There has been no hesitation, though, by Reid in deciding to return to his ballyhooed starter for the franchise's latest make-or-break game. Hopefully, for Reid and the Eagles, there will be at least a nanosecond of hesitation by McNabb if he attempts to emulate Vick's every move. Or tries to one-up his opponent because, after all, that's what the quarterback position is about.
There is bound to be some residual effect from eight weeks off. At some point early in the game, McNabb will overthrow an open receiver, make a poor read, try to get outside the pocket and find his legs simply won't carry him with the same alacrity they once did.
Throughout the week, McNabb has been coy but calculating in responding to questions about his condition. He insisted early this week, and somewhat testily, that he is "not limited" in what he can do on the field. Later in the week, there were good-natured hints that anyone who doubts his movement skills or ability to maneuver into and out of harm's way might be surprised.
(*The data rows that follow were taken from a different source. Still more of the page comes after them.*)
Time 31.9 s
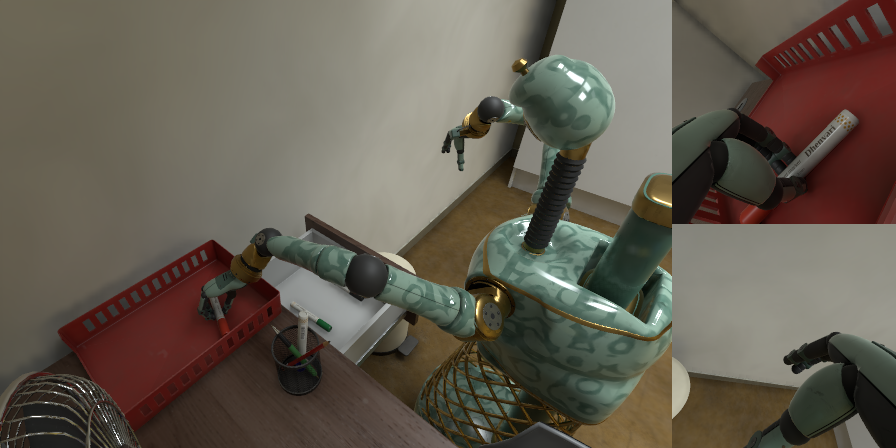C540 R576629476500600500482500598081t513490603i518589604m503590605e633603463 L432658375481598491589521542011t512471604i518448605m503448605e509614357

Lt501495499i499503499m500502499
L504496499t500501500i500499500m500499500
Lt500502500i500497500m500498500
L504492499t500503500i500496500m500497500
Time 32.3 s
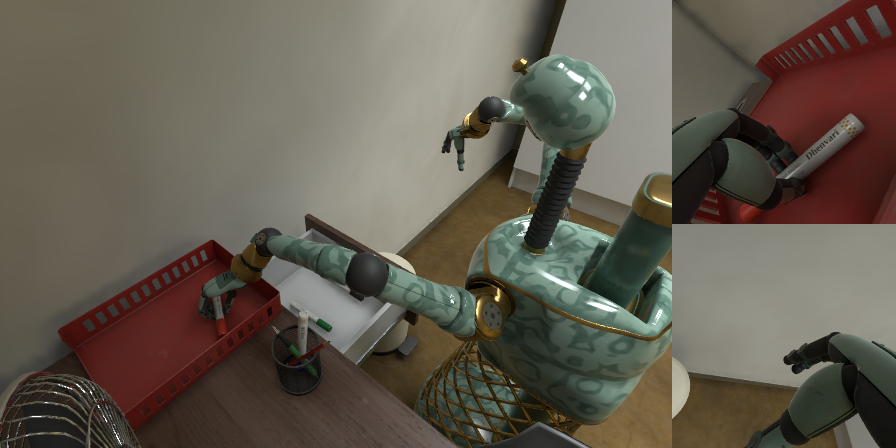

"But I know," said McNabb, who at the time of his injury actually had more rushing yards than did Vick, "everyone sees this as some big test."
The test won't be delayed, at least not if Falcons defensive coordinator Wade Phillips and his charges have their way, it seems. All week long, the Falcons have broadly suggested they will challenge McNabb on his opening series, attack the pocket and force him to reveal his physical worthiness.
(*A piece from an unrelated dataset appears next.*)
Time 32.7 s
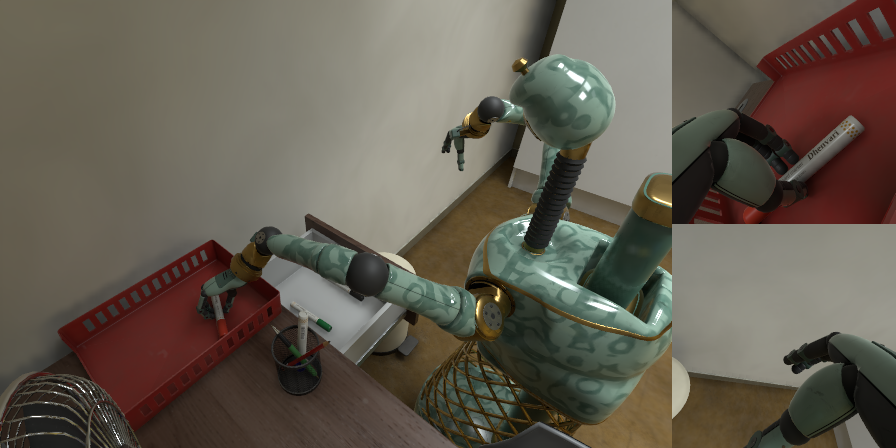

"We'll find out fast just what he can and can't do," said defensive tackle Ellis Johnson. "We're going to know after that first series, believe me. If he is (less than 100 percent), we'll keep coming after him. If he's back to being the old Donovan McNabb, then maybe we'll have to adjust accordingly. But everyone is going to know pretty fast which one of those it is, man."
The conventional wisdom is that the league will see a McNabb who falls somewhere in between those polar standards. The conventional wisdom also is that, at some point in the game, McNabb will test himself and see if he is, indeed, up to Vick's warp-speed movements. In such a case, the Eagles are counting on McNabb to exercise good judgement and judiciousness.
"He doesn't have to be like Mike," said tailback Duce Staley. "His motto ought to be just, 'Be like Donovan.' That's plenty good enough."
Len Pasquarelli is a senior writer for ESPN.com.